Why do transformers need Positional Encodings?

quangngoc

Consider the input sentence - "I am good".

In RNNs, we feed the sentence to the network word by word. That is, first the word "I" is passed as input, next the word "am" is passed, and so on. We feed the sentence word by word so that our network understands the sentence completely.

But with the transformer network, we don't follow the recurrence mechanism. So, instead of feeding the sentence word by word, we feed all the words in the sentence parallel to the network. Feeding the words in parallel helps in decreasing the training time and also helps in learning the long-term dependency.

When we feed the words parallel to the transformer, the word order (position of the words in the sentence) is important. So, we should give some information about the word order to the transformer so that it can understand the sentence.
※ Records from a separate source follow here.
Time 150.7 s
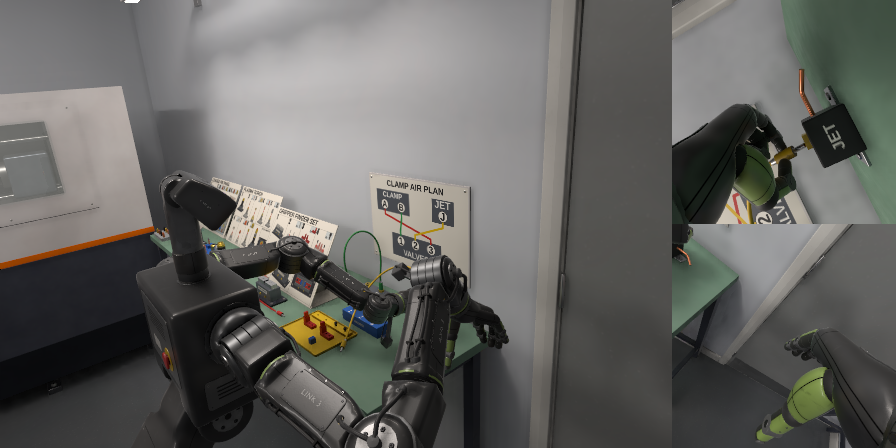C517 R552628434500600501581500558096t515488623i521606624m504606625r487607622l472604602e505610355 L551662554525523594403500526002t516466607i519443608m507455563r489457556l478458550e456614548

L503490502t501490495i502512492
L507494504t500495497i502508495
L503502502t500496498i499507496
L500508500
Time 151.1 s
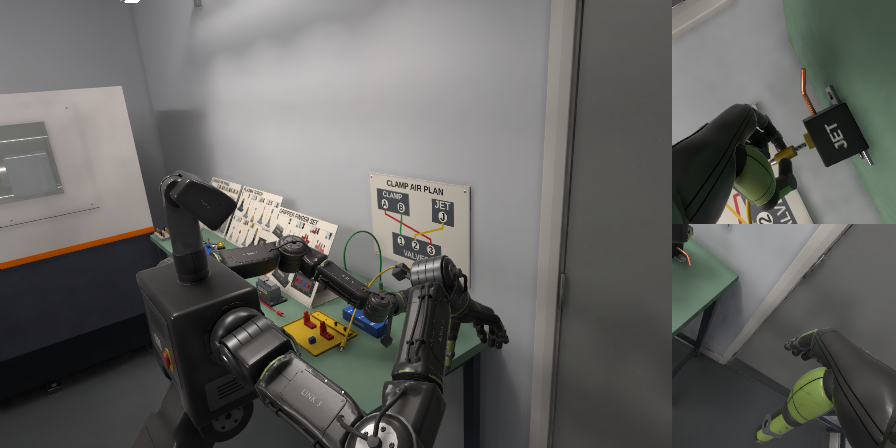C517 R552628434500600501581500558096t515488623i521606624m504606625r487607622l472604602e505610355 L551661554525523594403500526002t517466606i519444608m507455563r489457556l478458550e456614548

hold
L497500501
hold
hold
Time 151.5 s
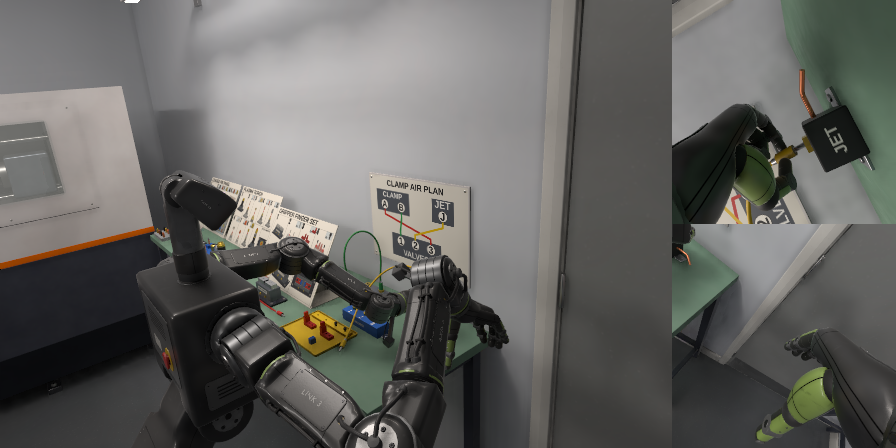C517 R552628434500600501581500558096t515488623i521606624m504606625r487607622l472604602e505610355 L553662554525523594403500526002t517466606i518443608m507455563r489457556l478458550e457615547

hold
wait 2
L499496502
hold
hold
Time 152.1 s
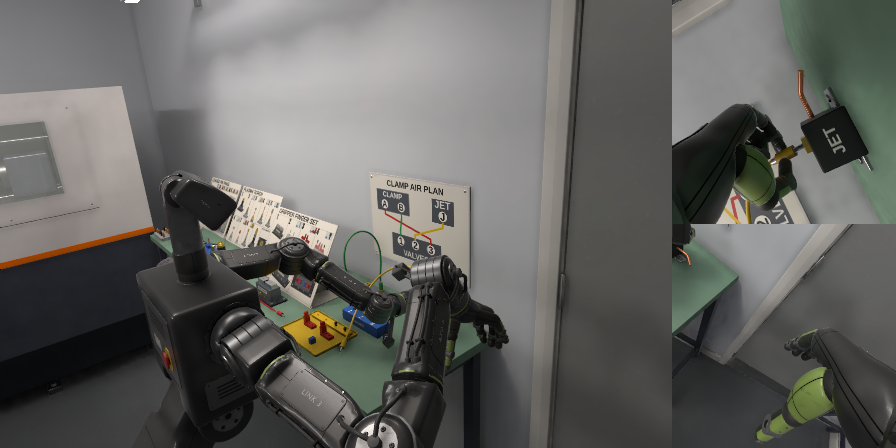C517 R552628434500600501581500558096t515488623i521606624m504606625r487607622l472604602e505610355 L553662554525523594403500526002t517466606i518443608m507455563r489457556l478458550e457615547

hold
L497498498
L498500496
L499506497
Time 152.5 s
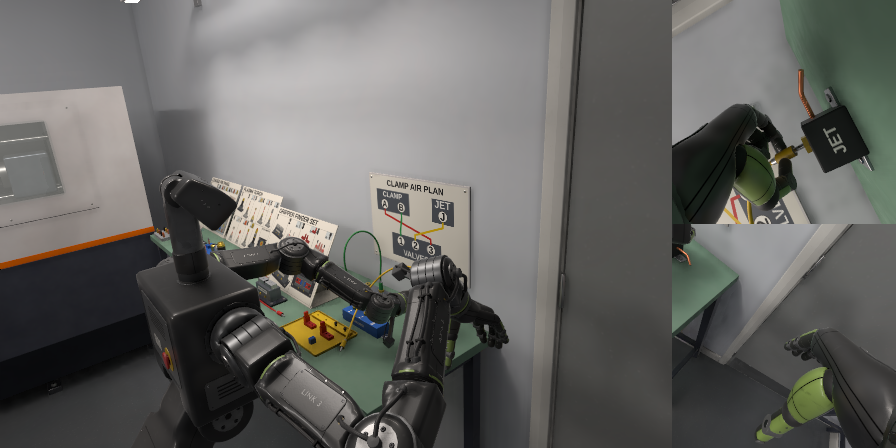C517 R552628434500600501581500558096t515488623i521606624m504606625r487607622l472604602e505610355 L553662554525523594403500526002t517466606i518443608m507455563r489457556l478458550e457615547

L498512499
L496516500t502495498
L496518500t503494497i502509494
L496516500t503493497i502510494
If we pass the input matrix directly to the transformer, it cannot understand the word order. So, instead of feeding the input matrix directly to the transformer, we need to add some information indicating the word order (position of the word) so that our network can understand the meaning of the sentence. To do this, we introduce a technique called positional encoding. Positional encoding, as the name suggests, is an encoding indicating the position of the word in a sentence (word order).

quangngoc

Transformers, unlike recurrent neural networks (RNNs), do not process data in a sequential manner and therefore lack an inherent notion of the order or position of words in a sentence. This is a drawback when dealing with language where the positioning of words is fundamental to meaning.

Positional Encoding is used to give Transformers some information about the relative positions of the words in the sentence. It adds additional information at the input stage to specify the position of each word, or the distance between different words in the sequence.

By incorporating positional encodings, the transformer model is able to respect word order and understand aspects like grammar and context better, thus improving its ability to understand and generate coherent text.